124 |             match current.mut_subtree_at(x, y) {
    |                   ---------------------------- first mutable borrow occurs here
...
128 |                 None => return Err(current),
    |                                    ^^^^^^^ second mutable borrow occurs here

How would you approach this problem. I am missing something about the way borrowing mutable references and lifetimes work?

  • 3
    This is a known borrow-checker limitation. https://github.com/rust-lang/rust/issues/54663 – PitaJ Aug 09 '22 at 20:41
  • Any ideas on how I would get around this limitation and still get the functionality of finding my subtree and returning a mutable reference to it? – RibsGrowBack Aug 10 '22 at 08:05
  • 2
    This might help: https://docs.rs/polonius-the-crab/latest/polonius_the_crab/ – PitaJ Aug 10 '22 at 13:02
  • That's a weirdly formatted compiler error, how did you compile it? – Finomnis Aug 10 '22 at 16:36
  • 1
    Ok lol, I just got it :D please don't copy the errors from your IDE, but instead copy the output of `cargo check`. – Finomnis Aug 10 '22 at 16:44
  • @PitaJ While that might help I think it would be nice to figure out how to do it differently. But thank you – RibsGrowBack Aug 10 '22 at 18:42
  • @Finomnis Those seemed awfully verbose and full of whitespace but here you go – RibsGrowBack Aug 10 '22 at 18:45
  • 1
    @RibsGrowBack Yes they are verbose, but at least we can understand where they point at. Line numbers are sadly completely meaningless if you don't post the actual code, but separate it in several pieces. – Finomnis Aug 10 '22 at 19:04

1 Answers1

2

While not ideal, here is a recursive version that compiles, but requires querying mut_subtree_at twice:

pub struct QuadTree<T> {
    x: i32,
    y: i32,
    dx: i32,
    dy: i32,
    leaf: bool,
    subtrees: [Option<Box<Self>>; 4],
    value: Option<T>,
}

impl<T> QuadTree<T> {
    fn find_mut(&mut self, x: i32, y: i32) -> Result<&mut Self, &mut Self> {
        if self.leaf {
            Ok(self)
        } else {
            if self.mut_subtree_at(x, y).is_some() {
                // Go a level deeper
                self.mut_subtree_at(x, y).unwrap().find_mut(x, y)
            } else {
                // Return an Err containing the lowest subtree that is sadly not a leaf
                Err(self)
            }
        }
    }

    fn subtree_id<'a>(&'a self, x: i32, y: i32) -> usize {
        let mut child_id = 0;
        if x >= self.x {
            child_id += 1;
        }
        if y >= self.y {
            child_id += 2;
        }
        child_id
    }

    #[inline(always)]
    fn mut_subtree_at(&mut self, x: i32, y: i32) -> Option<&mut Self> {
        self.subtrees[self.subtree_id(x, y)].as_deref_mut()
    }
}

To my understanding this works because .is_some() returns a bool, which is an owned value and therefore Rust can prove that at the time of Err(self) no reference is held to self any more.

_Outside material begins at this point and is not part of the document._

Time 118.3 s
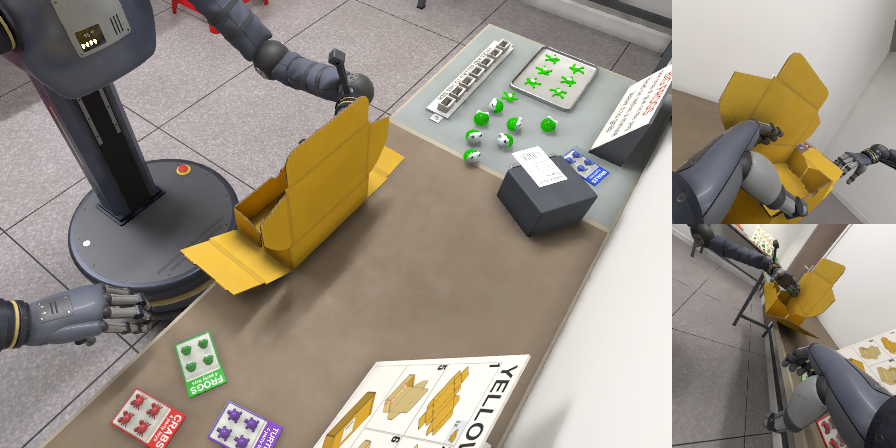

It seems that the same principle also works for the iterative solution:

pub struct QuadTree<T> {
    x: i32,
    y: i32,
    dx: i32,
    dy: i32,
    leaf: bool,
    subtrees: [Option<Box<Self>>; 4],
    value: Option<T>,
}

impl<T> QuadTree<T> {
    fn find_mut(&mut self, x: i32, y: i32) -> Result<&mut Self, &mut Self> {
        let mut current = self;
        loop {
            // If we've arrived at a leaf return it as Ok
            if current.leaf {
                return Ok(current);
            }
            // Getting the subtree that contains our coordinate
            if current.mut_subtree_at(x, y).is_some() {
                // Go a level deeper
                current = current.mut_subtree_at(x, y).unwrap()
            } else {
                // Return an Err containing the lowest subtree that is sadly not a leaf
                return Err(current);
            }
        }
    }

    fn subtree_id<'a>(&'a self, x: i32, y: i32) -> usize {
        let mut child_id = 0;
        if x >= self.x {
            child_id += 1;
        }
        if y >= self.y {
            child_id += 2;
        }
        child_id
    }

    #[inline(always)]
    fn mut_subtree_at(&mut self, x: i32, y: i32) -> Option<&mut Self> {
        self.subtrees[self.subtree_id(x, y)].as_deref_mut()
    }
}

For more performance (meaning, if you don't want to call mut_subtree_at twice), you would have to override the borrow checker as this is obviously a false positive.

Luckily, there is the polonius-the-crab crate that is written for specifically the problem you ran into and hides the unsafe code in a safe and reliable manner.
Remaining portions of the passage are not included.